Page 37
Until she remembered: “Dash it all. I keep forgetting—Horace Vane was murdered.” At once, frustration replaced her short-lived triumph. “He might have stopped Cecil Nightingale and Walter Shrewsbury from speaking out…but the blackmailer killed him, too.”
“Yes,” Drake said with a nod. “I would dismiss everything you just said as wild conjecture, but I fear I have been indulging in some myself. And I believe I can add to what you have ascertained, and therefore make sense of the rest.” He withdrew a copy of The London Babbler from his jacket pocket.
“There is one surefire way to stop a killer from killing you.”
“How?” Beatrice demanded.
“Die before they can do it,” Drake said simply.
He began to unfold the paper. “I have been considering the facts: Mr. Shrewsbury and Mr. Nightingale were murdered in private spaces. Yet Mr. Vane was killed in front of a crowd at the Rose. Almost as if there was meant to be an audience for this death in particular. Then there was the matter of the battered faces. While your theory that the killer did not want to look at his victim is plausible, it feels thin.”
Beatrice began to object but then stopped herself. “That’s fair,” she allowed.
“He could have simply stabbed him from behind,” Drake continued. “So I had to consider: What if the beating was not for the sake of the killer’s emotion, but to conceal the face of the victim?”
“Conceal the face? For what purpose?” Beatrice did not follow.
“We know the identities of all the victims. Walter was identified at the scene, we knew Cecil from his handkerchief…and Horace had his wallet. Though…he did not have his most prized personal effect,” she recalled.
“The sweetbriar, encased in glass. We assumed the body was him, without real evidence!” She gasped, finally realizing: “Horace Vane faked his death!”
Drake flipped to a page in the paper he had produced. It was an old edition of the Artists’ Quarterly, Beatrice could see, and Drake turned to a page of classifieds and pointed at one. Beatrice began to read.
ACTOR WANTED for exciting and unconventional role. Must be tall, dark, handsome, and willing to alter appearance for the sake of the integrity of the work. Please send inquiries to Miss Evana Chore at The London Babbler .
“When you sent me the note explaining that Evana Chore was actually Horace Vane, I recalled this unusual ad I had seen in the paper,” he told her. “What if—”
“Mr. Vane hired a lookalike, and murdered him instead!” Beatrice cried.
“Drake—‘willing to alter appearance.’ The body we saw in the box had a moth tattoo, but when I examined it with Miss Equiano’s quizzing glass, I noted that the skin around it was puckered and raw.
I thought that perhaps Mr. Vane had tried to remove his tattoo, to save himself—but what if the hired actor had been asked to get a new tattoo for the ‘role’?
That is why it looked raw; it was recently inked! ”
Drake leaned forward and slipped his hand under the neckline of her shirt.
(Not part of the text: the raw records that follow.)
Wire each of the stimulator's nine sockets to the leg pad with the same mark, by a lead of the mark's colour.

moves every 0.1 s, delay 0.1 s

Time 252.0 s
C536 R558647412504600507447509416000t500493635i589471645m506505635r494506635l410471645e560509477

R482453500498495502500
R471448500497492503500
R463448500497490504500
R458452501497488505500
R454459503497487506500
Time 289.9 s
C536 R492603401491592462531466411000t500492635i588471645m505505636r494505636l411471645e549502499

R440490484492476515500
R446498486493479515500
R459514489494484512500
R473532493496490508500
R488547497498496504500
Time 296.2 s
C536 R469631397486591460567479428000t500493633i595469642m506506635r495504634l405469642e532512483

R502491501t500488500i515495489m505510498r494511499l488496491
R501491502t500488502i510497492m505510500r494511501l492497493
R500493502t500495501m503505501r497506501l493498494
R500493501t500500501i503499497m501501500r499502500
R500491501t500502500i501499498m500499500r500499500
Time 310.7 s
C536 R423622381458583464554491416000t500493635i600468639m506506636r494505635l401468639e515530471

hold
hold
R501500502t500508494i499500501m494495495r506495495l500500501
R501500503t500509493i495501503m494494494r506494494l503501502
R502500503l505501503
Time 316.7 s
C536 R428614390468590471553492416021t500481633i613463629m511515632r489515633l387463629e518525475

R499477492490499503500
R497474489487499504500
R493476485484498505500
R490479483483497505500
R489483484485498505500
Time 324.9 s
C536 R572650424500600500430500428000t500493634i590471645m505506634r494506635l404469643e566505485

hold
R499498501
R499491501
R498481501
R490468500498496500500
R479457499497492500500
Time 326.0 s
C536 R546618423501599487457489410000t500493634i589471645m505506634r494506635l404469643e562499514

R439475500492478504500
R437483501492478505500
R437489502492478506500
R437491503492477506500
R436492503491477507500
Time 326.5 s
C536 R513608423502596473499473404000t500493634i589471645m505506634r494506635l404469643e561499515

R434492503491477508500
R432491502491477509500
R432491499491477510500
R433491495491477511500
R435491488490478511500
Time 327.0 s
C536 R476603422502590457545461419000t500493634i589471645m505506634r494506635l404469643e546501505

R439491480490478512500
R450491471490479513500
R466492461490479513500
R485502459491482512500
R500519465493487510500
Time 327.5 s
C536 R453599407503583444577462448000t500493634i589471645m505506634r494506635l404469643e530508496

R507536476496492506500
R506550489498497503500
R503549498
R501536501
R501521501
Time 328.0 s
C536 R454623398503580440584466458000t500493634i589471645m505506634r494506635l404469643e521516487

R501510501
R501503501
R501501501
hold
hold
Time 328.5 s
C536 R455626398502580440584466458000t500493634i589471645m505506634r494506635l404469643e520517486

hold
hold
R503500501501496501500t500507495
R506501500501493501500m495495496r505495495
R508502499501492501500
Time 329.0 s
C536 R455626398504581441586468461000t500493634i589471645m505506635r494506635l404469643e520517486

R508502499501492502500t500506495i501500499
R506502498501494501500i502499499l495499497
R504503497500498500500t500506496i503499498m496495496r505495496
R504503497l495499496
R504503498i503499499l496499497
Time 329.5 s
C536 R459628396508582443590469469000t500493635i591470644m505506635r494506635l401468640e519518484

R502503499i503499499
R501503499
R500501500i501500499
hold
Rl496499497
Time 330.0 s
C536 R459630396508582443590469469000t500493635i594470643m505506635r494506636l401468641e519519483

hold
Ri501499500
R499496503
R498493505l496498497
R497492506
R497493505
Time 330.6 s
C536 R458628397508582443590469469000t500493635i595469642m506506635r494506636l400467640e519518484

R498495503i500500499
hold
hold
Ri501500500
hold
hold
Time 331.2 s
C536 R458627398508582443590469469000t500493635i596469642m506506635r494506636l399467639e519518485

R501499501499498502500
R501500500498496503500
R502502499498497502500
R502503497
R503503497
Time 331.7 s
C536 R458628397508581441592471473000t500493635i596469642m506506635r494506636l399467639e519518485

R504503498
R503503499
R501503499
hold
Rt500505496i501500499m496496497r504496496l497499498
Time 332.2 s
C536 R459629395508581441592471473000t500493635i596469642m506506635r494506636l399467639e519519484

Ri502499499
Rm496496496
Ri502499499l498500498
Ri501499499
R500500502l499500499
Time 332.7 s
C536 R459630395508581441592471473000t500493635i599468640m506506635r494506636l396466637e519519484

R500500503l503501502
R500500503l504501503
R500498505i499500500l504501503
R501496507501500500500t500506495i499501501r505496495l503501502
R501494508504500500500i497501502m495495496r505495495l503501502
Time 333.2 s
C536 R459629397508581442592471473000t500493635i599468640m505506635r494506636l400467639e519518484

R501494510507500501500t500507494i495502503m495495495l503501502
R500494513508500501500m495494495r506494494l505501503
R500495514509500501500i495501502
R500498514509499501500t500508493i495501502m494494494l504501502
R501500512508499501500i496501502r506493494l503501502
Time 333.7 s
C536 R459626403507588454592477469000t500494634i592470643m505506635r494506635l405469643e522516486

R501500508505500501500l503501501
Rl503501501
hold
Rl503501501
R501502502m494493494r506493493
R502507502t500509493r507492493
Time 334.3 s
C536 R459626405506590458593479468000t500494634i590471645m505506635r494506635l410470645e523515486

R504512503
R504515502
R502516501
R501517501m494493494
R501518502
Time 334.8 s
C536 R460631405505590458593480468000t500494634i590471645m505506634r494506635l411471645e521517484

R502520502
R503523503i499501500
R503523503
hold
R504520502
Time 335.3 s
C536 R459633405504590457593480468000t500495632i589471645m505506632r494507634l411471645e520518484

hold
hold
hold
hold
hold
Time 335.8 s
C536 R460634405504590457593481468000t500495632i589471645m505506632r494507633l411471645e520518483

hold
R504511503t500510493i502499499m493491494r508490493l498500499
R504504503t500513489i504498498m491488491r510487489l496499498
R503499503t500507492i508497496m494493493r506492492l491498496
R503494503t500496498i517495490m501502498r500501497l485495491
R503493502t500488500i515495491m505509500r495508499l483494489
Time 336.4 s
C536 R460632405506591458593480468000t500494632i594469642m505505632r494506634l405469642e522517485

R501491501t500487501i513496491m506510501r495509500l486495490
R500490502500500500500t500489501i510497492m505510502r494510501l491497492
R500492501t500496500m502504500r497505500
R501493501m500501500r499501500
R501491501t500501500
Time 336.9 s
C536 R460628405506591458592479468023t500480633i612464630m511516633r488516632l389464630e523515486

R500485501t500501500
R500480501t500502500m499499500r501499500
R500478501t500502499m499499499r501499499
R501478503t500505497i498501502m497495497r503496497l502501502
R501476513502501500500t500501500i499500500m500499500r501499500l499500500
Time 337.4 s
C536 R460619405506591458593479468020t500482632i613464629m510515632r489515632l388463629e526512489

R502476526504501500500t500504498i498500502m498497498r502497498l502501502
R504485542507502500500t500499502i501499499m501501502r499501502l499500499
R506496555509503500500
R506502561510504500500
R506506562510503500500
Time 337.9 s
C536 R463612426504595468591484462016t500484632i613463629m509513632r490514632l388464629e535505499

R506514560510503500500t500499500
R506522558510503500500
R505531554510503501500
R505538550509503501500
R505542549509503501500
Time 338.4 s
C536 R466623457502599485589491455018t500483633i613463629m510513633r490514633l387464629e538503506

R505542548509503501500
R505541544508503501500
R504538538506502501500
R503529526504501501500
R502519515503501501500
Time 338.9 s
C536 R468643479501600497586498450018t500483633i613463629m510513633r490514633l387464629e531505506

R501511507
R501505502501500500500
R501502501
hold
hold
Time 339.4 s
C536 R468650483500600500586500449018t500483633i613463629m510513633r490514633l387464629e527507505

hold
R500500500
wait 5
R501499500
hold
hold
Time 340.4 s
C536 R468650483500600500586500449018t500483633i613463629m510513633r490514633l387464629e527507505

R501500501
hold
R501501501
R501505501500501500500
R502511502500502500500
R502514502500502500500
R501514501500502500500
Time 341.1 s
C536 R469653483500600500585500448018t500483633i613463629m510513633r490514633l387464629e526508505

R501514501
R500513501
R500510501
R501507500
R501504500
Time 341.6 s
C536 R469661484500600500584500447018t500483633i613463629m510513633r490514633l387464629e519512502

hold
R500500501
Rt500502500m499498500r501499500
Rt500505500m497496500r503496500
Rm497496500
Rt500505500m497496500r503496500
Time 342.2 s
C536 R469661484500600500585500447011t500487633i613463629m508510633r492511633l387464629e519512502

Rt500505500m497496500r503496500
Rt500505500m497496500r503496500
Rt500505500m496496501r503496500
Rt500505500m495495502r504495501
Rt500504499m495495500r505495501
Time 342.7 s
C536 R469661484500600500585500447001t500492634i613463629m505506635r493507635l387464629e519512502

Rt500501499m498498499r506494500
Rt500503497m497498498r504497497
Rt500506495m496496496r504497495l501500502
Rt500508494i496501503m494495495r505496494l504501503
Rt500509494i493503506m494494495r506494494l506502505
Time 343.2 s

“Inspector!” Beatrice inhaled sharply—what was he doing ? Why now ?—but Drake’s fingers caught the chain of her silver locket. He pulled it free from under her costume and ran his fingers over the heart shape.
“You found this in the pocket of the corpse who died at the opera,” he said. “But there is no reason Horace Vane would have had it. It was stolen by—”
“Archibald Croome,” Beatrice finished. She remembered the soliloquist who had blocked her path in the street with an irritating poem.
She could see his visage upon the portrait he’d thrust into her hands.
“A desperate actor. He would have taken any role…just the sort of person to answer an open call in the Quarterly .”
“He did not know this role would be his last,” Drake said sadly. His fingers slipped up the chain and brushed across her neck, but then he cleared his throat and drew back.
“So Mr. Vane killed Cecil and Walter, setting it up to look as though gentlemen were being targeted,” Beatrice continued, “and then he put his plot into action. He sent Diana out of the box to fetch drinks.”
“Archibald was likely hiding behind the box’s curtains,” Drake said. “According to the measurements of the box, which I studied in the theater’s blueprints, a person could easily conceal themselves in the corner,” he added.
“Then he came out the moment Diana left, thinking he was to be part of some performance, and instead Horace murdered him and put his personal effects into his pockets, though he couldn’t bear to part with the sweetbriar…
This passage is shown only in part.